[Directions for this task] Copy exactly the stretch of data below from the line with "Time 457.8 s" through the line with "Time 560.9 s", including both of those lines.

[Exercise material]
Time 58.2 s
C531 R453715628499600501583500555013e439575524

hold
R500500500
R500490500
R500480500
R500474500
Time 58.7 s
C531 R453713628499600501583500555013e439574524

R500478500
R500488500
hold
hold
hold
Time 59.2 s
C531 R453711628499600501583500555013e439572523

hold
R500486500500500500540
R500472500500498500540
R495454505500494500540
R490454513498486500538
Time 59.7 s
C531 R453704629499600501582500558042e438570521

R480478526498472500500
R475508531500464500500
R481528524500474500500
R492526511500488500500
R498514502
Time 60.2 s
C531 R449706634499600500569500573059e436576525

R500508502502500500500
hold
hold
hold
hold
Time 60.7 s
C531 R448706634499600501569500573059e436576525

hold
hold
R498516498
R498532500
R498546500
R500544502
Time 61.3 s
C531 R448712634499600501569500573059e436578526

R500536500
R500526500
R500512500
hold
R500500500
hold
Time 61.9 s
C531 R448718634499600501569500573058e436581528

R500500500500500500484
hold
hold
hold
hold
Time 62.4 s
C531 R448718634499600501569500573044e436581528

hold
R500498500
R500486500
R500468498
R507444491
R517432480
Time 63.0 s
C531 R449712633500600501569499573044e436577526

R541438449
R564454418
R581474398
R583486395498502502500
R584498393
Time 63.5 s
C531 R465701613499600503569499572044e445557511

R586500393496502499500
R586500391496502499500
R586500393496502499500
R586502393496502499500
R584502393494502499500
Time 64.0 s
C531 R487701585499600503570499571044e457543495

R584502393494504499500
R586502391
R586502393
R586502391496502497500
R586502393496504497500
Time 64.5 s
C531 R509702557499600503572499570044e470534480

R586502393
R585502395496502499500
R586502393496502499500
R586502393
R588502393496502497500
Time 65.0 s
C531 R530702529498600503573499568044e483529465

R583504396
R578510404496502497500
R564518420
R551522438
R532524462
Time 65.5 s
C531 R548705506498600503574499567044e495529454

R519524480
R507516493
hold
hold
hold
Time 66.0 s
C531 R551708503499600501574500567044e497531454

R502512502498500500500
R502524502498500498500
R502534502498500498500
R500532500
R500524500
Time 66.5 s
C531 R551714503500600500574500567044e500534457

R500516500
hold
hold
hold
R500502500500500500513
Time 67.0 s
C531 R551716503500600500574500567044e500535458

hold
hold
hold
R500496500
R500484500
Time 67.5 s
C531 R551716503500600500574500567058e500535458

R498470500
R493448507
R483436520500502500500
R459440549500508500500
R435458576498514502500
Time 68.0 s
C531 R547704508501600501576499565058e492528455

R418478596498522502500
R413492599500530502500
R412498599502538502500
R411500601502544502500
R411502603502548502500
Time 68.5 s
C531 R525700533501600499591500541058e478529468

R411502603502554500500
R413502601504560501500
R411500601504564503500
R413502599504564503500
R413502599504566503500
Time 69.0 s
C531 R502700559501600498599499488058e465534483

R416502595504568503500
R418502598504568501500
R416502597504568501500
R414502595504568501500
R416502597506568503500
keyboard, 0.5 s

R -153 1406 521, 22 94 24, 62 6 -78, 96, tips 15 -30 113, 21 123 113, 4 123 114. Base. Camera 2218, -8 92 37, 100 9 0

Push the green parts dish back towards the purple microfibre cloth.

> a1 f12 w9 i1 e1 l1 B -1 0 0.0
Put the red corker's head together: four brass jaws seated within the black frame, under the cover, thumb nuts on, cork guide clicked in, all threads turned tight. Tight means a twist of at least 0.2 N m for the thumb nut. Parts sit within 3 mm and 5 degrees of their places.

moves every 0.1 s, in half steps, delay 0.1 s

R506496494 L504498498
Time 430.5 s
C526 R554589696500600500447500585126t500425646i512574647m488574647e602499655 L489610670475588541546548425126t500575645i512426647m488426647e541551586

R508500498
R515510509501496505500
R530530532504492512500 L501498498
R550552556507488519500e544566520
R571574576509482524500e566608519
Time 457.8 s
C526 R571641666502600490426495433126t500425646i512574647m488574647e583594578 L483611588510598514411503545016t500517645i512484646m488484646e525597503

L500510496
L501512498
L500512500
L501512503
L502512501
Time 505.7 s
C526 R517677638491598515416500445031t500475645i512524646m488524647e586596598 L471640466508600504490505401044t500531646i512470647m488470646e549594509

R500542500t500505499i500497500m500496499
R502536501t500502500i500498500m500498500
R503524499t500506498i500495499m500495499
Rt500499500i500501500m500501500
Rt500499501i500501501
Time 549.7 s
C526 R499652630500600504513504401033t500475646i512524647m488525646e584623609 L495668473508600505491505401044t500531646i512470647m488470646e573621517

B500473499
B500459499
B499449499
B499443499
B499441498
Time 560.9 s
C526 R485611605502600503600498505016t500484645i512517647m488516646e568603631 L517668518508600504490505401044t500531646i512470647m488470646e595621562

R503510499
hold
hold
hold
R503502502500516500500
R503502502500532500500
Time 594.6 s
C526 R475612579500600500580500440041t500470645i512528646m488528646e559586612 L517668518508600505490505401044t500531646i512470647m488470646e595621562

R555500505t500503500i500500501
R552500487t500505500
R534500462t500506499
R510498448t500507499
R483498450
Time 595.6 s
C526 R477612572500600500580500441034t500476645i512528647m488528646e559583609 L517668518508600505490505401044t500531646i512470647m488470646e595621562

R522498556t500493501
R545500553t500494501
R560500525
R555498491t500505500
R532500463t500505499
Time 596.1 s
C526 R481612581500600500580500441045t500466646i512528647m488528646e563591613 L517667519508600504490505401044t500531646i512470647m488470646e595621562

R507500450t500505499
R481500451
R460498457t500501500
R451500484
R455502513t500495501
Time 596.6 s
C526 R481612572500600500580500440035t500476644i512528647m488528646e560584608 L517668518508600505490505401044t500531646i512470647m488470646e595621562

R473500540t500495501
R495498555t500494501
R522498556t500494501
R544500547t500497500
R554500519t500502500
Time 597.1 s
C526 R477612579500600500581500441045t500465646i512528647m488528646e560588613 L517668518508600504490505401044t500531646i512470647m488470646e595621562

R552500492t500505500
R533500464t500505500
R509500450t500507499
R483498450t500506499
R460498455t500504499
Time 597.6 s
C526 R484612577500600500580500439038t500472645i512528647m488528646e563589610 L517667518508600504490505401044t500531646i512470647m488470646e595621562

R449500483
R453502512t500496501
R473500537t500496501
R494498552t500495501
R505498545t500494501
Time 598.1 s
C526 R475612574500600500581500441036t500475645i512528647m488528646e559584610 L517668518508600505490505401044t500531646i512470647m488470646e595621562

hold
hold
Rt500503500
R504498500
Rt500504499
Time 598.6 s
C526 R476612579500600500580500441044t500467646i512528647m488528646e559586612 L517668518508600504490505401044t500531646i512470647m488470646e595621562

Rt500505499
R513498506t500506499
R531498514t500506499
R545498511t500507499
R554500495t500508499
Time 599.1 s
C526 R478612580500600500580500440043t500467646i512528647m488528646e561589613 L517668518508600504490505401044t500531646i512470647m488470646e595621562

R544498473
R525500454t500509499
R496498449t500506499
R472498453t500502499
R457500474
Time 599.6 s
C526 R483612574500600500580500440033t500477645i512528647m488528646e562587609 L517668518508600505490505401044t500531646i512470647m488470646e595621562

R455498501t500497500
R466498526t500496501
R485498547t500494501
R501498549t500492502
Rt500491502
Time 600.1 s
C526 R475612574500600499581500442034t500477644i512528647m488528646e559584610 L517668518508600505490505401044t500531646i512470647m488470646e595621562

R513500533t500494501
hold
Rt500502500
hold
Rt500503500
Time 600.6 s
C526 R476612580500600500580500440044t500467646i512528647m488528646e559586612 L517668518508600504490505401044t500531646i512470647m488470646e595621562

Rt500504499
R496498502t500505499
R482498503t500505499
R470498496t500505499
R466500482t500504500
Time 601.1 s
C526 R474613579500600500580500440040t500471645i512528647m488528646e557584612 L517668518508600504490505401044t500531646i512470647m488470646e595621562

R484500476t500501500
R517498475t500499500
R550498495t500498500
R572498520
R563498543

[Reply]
Time 457.8 s
C526 R571641666502600490426495433126t500425646i512574647m488574647e583594578 L483611588510598514411503545016t500517645i512484646m488484646e525597503

L500510496
L501512498
L500512500
L501512503
L502512501
Time 505.7 s
C526 R517677638491598515416500445031t500475645i512524646m488524647e586596598 L471640466508600504490505401044t500531646i512470647m488470646e549594509

R500542500t500505499i500497500m500496499
R502536501t500502500i500498500m500498500
R503524499t500506498i500495499m500495499
Rt500499500i500501500m500501500
Rt500499501i500501501
Time 549.7 s
C526 R499652630500600504513504401033t500475646i512524647m488525646e584623609 L495668473508600505491505401044t500531646i512470647m488470646e573621517

B500473499
B500459499
B499449499
B499443499
B499441498
Time 560.9 s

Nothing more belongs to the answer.